Nel 1970, in Cile, le forme procedurali della democrazia decretarono la vittoria di Salvador Allende e della sua proposta politica di restituire alla nazione cilena le sue ricchezze minerarie espropriate dal capitale straniero e le rendite drenate dalla sua oligarchia economica, al fine di garantire un’esistenza dignitosa a tutto il popolo. Fin dall’inizio, questa proposta politica viene contrastata non mediante le procedure democratiche secondo le quali era risultata vincente, ma con gli strumenti dell’eversione violenta, dei complotti sotterranei, degli attacchi terroristici, promossi e coordinati dalla CIA e dal segretario di Stato americano Kissinger. L’uccisione di Allende con l’attacco militare alla Moneda dell’11 settembre 1973, e il successivo orrore dei 30000 sequestrati, torturati e assassinati hanno rappresentato il paradigma di come la democrazia cessi automaticamente di funzionare quando le sue procedure sono usate in maniera antioligarchica. Essa può tornare a funzionare soltanto come regola di soluzione dei conflitti e di scelta dei governanti entro un ambito strettamente oligarchico, cioè appunto come democrazia capitalistica.

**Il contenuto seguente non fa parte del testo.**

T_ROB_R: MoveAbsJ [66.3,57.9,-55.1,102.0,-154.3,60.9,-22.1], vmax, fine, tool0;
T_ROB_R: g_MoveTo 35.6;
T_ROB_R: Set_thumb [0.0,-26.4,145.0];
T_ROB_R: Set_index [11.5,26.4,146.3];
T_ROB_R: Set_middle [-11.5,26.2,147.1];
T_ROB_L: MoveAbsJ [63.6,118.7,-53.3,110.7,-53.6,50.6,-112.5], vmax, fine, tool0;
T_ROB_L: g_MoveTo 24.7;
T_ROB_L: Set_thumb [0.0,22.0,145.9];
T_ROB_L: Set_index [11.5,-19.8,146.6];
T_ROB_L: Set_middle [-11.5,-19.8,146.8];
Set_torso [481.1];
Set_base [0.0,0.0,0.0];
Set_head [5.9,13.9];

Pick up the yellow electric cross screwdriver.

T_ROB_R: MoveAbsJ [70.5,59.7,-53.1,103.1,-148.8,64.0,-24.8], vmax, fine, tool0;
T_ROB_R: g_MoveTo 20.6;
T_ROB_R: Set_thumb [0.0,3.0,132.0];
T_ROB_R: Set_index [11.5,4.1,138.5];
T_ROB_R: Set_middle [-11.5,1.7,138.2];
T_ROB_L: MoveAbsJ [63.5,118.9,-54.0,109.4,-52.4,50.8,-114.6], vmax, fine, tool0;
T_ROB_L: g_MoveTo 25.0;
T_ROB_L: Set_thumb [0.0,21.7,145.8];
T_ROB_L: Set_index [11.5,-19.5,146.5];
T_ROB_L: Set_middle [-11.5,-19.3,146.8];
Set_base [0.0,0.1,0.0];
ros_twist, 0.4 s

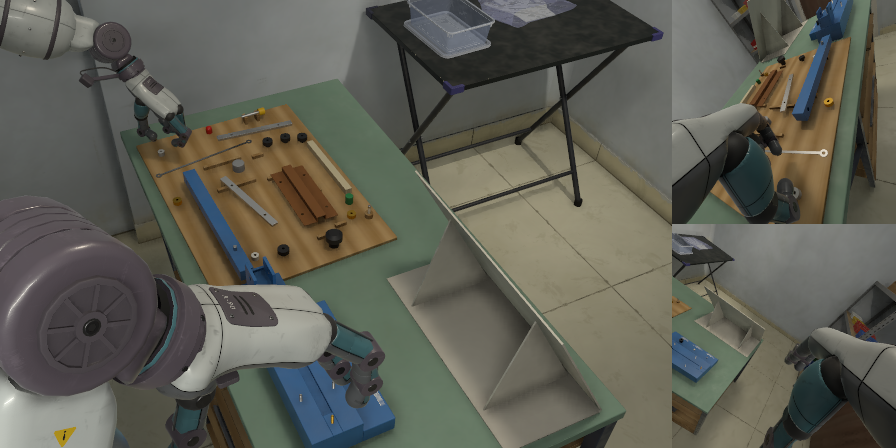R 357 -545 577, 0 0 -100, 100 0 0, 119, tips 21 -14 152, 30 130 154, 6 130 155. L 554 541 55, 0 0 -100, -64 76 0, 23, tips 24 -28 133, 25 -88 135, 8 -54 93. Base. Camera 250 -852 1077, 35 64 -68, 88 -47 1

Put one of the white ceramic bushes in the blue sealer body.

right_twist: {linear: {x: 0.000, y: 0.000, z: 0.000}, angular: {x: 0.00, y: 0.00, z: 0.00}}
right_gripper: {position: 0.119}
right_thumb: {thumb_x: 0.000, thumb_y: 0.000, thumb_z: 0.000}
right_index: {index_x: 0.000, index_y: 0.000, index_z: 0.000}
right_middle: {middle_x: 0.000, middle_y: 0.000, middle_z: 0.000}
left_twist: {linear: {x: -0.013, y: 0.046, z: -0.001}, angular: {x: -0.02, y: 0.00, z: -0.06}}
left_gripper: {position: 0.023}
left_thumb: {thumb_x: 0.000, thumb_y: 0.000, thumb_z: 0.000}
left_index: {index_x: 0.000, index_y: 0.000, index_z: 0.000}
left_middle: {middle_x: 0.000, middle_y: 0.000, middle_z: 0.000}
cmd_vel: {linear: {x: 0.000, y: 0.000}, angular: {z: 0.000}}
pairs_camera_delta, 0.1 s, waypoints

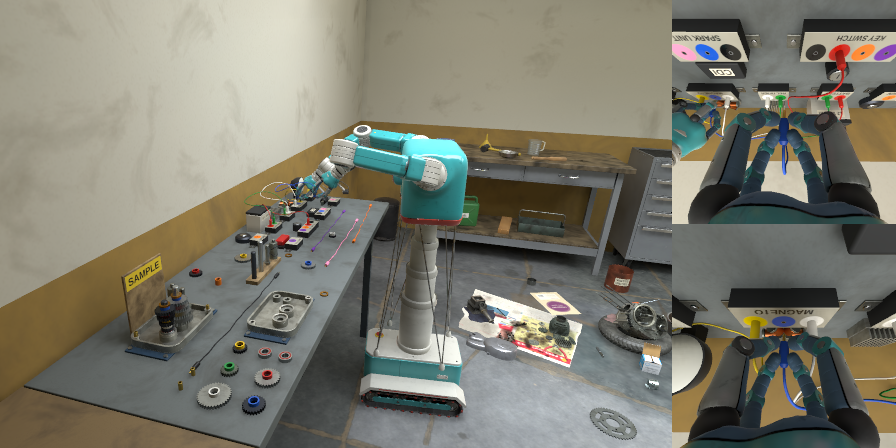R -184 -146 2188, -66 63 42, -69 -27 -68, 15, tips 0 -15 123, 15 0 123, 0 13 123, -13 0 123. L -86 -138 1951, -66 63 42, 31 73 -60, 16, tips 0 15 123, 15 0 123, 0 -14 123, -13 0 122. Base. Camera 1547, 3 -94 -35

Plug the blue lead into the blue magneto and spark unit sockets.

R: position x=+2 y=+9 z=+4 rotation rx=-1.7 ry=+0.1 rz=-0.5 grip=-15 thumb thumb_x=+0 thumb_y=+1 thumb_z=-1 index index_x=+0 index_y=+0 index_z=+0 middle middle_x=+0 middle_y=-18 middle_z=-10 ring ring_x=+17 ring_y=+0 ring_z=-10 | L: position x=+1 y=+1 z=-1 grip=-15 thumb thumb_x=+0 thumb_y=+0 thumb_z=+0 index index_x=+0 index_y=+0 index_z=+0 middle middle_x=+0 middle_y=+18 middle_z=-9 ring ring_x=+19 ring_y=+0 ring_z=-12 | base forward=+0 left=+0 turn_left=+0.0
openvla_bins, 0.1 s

25. Un diffuso senso comune, che può ancora oggi sembrare dotato di un’evidente verità, ha per lungo tempo ritenuto ovvio che la soppressione violenta della democrazia, ogni volta che le sue procedure abbiano avvallato scelte politiche contrarie agli interessi complessivi dell’oligarchia del denaro, dimostri proprio il contrario di un’omogeneità tra capitalismo e democrazia. Le procedure democratiche, cioè, sarebbero distorte nel loro funzionamento dagli interessi capitalistici, sempre abbastanza forti da piegarle al loro servizio, per cui la democrazia, perennemente incompiuta e in larga misura ineffettuale finché rimane soltanto formale, e perciò incapace di resistere ad un contenuto socioeconomico che la deforma, potrebbe compiersi diventando espressione di una società regolata da principi di eguaglianza economica. La democrazia capitalistica, quindi, non sarebbe affatto la democrazia reale, ma sarebbe, al contrario, una falsa democrazia, e la democrazia potrebbe inverarsi e compiersi come democrazia proprio superando il suo carattere formale, con cui si adatta al capitalismo, e dandosi un contenuto socioeconomico egualitario oltre il capitalismo.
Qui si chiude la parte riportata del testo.